Do you have a dumb question that you're kind of embarrassed to ask in the main thread? Is there something you're just not sure about?

This is your opportunity to ask questions. No question too simple or too silly.

Culture war topics are accepted, and proposals for a better intro post are appreciated.

Jump in the discussion.

No email address required.

What are some of your predictions for the five years, and why do you think you're going to be right?

Hard mode engaged

  1. No politics
  2. No war
  3. No AI
  4. No immigration

I'm confident that low waisted jeans are going to make a raging comeback in the next couple of years. Not only is the cyclical nature of fashion heading in that direction, but the prevalence of GLP-1 products and will negate the unspoken reason that high-waisted mom jeans got popular.
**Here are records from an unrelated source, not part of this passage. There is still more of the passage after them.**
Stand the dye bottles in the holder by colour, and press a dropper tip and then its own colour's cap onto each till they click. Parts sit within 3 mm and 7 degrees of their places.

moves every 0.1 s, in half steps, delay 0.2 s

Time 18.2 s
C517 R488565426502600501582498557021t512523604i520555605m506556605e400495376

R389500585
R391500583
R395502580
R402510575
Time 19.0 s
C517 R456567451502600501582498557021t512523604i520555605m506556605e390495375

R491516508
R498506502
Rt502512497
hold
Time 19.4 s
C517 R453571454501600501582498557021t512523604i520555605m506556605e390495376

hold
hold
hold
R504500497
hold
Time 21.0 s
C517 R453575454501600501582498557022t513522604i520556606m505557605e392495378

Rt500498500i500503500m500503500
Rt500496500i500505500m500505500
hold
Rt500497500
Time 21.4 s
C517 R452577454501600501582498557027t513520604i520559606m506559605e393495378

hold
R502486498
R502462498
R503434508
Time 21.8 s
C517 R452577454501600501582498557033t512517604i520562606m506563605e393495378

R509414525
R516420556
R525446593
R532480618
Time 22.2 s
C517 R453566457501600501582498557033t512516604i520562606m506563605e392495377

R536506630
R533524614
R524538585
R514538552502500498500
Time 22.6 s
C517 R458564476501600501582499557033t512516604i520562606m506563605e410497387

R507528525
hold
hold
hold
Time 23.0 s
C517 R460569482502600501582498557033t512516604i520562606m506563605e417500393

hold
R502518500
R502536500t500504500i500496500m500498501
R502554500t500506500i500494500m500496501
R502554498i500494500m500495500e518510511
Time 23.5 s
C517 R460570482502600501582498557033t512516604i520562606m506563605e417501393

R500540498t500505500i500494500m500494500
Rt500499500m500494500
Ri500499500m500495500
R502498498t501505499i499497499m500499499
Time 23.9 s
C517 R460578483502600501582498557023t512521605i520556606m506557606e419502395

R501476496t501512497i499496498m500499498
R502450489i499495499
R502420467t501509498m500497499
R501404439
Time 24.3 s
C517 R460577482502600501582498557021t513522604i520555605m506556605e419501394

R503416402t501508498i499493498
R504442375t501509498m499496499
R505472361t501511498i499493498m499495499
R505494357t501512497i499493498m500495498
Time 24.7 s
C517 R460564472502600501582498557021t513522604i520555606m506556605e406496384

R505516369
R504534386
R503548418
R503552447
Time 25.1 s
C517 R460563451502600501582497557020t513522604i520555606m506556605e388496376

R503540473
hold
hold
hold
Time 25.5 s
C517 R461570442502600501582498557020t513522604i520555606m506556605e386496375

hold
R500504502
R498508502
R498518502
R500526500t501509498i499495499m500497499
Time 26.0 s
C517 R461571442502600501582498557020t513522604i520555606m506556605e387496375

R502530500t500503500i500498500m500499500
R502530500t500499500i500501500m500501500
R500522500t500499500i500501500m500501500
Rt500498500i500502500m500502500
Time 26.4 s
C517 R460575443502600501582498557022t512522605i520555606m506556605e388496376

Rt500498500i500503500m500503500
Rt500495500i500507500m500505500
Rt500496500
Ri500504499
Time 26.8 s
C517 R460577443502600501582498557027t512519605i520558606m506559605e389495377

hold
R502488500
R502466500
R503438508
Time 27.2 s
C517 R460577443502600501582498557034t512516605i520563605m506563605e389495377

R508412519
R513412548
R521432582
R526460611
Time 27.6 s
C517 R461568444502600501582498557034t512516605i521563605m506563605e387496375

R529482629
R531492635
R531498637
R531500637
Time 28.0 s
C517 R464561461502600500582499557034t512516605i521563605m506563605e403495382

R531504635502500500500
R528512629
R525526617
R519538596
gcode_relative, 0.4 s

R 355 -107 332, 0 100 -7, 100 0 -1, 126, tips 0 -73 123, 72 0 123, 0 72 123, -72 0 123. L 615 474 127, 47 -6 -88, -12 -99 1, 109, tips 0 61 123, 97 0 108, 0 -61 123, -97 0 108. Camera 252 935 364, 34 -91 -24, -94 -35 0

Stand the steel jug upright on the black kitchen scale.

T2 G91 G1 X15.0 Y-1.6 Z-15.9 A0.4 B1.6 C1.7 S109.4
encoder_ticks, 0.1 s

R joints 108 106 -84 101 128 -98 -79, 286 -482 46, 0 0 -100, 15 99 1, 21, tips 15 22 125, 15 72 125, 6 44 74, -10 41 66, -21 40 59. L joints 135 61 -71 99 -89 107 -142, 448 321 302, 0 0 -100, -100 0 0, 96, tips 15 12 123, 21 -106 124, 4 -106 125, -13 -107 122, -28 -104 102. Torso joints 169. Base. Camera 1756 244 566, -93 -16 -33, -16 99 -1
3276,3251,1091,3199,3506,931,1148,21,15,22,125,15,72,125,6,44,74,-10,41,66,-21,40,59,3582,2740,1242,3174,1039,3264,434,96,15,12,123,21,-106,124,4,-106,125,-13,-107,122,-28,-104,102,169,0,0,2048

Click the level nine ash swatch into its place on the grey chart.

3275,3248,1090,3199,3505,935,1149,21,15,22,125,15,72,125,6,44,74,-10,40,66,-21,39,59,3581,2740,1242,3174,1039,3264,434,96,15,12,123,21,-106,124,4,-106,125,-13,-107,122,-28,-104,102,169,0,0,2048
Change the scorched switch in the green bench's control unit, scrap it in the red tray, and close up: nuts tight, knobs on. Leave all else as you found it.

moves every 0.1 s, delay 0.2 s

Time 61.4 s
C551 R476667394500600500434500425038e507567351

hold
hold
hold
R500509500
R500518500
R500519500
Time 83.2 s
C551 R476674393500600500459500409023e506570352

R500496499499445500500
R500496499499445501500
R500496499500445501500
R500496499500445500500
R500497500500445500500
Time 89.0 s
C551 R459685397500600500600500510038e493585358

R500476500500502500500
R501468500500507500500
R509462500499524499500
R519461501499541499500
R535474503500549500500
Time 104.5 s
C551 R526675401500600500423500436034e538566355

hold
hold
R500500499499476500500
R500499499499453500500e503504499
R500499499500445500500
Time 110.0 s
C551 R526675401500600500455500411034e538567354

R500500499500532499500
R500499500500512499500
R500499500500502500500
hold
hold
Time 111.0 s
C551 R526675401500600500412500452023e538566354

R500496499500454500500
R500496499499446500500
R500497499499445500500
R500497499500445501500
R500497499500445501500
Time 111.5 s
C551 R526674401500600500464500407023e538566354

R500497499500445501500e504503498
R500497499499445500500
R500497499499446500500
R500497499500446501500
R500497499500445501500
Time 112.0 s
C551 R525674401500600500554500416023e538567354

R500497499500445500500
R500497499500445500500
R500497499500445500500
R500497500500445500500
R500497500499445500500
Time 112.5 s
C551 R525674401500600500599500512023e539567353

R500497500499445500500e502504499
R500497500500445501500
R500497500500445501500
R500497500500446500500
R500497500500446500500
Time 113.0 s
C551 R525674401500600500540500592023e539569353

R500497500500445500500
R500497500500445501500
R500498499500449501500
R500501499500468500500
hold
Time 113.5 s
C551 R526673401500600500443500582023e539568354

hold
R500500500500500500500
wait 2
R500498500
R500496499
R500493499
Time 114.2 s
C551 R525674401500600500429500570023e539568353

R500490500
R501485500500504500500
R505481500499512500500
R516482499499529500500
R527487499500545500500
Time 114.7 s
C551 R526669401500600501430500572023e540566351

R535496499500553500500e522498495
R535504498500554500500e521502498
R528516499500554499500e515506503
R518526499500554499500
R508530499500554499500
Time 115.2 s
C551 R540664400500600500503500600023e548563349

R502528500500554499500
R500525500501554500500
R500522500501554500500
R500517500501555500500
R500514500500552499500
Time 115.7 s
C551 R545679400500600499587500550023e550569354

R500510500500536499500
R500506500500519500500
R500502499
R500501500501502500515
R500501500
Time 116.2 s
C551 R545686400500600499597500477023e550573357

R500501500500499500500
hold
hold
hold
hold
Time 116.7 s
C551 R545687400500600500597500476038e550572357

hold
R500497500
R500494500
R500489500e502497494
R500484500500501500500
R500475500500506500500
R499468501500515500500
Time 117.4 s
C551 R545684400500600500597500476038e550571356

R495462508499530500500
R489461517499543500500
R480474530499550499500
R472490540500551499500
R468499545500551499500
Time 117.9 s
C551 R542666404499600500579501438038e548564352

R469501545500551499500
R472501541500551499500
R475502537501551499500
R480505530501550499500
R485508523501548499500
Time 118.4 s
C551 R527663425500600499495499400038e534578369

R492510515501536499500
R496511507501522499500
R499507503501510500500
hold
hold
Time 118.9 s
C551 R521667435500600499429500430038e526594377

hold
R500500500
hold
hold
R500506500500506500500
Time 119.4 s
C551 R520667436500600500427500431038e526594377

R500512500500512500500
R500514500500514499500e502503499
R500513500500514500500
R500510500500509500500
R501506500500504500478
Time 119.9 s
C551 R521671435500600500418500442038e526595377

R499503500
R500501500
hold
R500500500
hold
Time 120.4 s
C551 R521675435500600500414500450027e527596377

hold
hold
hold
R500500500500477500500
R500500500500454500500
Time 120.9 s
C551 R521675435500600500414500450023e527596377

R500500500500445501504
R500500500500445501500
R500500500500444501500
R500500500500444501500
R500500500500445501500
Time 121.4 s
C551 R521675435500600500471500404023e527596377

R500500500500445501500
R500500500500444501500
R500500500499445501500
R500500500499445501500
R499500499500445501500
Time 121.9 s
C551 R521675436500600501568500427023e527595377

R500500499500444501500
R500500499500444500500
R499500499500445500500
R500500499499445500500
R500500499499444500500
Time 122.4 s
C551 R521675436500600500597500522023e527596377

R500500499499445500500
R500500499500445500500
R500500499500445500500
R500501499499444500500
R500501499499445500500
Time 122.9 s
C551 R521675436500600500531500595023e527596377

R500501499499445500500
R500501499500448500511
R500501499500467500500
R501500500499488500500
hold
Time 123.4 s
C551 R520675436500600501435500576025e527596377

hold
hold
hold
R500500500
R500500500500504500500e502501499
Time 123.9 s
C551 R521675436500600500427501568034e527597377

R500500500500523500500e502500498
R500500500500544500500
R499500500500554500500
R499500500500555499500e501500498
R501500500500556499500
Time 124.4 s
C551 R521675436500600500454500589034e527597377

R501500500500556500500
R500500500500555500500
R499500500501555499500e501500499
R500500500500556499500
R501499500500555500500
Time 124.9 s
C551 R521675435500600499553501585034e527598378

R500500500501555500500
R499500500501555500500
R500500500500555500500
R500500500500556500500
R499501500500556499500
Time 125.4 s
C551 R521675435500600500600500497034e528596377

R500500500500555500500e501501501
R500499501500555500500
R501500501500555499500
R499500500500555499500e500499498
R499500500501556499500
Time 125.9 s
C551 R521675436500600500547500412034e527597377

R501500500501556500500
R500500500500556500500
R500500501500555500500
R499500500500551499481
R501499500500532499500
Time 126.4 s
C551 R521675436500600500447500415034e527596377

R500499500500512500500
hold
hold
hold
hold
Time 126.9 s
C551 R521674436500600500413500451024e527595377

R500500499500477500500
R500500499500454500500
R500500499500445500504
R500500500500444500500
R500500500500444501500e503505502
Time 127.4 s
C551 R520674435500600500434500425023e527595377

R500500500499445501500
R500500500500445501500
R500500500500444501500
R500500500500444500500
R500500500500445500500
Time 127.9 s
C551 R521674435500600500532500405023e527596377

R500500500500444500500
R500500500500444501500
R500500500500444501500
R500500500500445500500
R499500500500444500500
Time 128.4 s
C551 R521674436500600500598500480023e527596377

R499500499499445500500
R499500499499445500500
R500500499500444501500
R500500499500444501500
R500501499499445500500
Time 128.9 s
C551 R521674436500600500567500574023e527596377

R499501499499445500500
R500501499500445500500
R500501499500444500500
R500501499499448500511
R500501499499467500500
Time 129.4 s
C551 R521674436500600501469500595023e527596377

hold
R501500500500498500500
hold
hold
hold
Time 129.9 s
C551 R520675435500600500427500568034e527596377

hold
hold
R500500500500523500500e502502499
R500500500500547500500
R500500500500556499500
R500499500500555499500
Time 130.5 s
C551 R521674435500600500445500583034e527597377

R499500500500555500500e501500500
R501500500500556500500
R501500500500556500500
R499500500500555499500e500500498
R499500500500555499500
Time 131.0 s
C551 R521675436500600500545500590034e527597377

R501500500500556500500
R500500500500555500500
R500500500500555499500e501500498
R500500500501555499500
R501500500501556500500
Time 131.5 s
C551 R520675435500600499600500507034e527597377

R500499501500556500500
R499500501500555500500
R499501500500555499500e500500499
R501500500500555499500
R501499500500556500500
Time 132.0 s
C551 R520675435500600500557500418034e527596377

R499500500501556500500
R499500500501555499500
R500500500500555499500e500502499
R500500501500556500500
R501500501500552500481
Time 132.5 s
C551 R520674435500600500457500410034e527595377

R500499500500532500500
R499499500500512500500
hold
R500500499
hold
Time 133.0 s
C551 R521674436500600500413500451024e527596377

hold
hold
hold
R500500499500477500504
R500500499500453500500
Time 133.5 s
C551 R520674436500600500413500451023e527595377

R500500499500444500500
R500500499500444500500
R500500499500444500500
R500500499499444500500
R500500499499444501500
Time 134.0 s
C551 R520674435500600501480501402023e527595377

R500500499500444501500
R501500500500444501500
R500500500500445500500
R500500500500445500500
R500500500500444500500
I think self-driving cars will become a massive new culture war battleground. Industries that stand to benefit from human drivers (e.g. taxi drivers, Uber drivers etc.) will be relentlessly pushing every story they can find about how dangerous self-driving cars are, and we will see "scientific" "studies" with the headline finding that self-driving cars actually get into more accidents than human-driven cars per mile driven (and then you dig into it and you find that the severity of the accidents in the former case is vastly lower than in the latter). Meanwhile, Waymo et al. (along with car insurance providers) will be relentlessly touting the safety of their own vehicles and pushing stories about other kinds of dangers associated with human drivers (e.g. expect to see a lot of stories about women getting raped or sexually harassed by Uber drivers).

Eventually some city will experiment by rolling out self-driving taxis and refusing to issue any new taxi licenses for human drivers. This city will have a vastly reduced rate of automobile deaths and insurance payouts compared to peer cities, and the battleground will be ceded in self-driving cars' favour.

I very nearly took a job with a self driving car startup a decade ago. After seeing a little about how the sausage was made, I've been happy to live so far out in the sticks that it'll be decades before self driving gets any traction.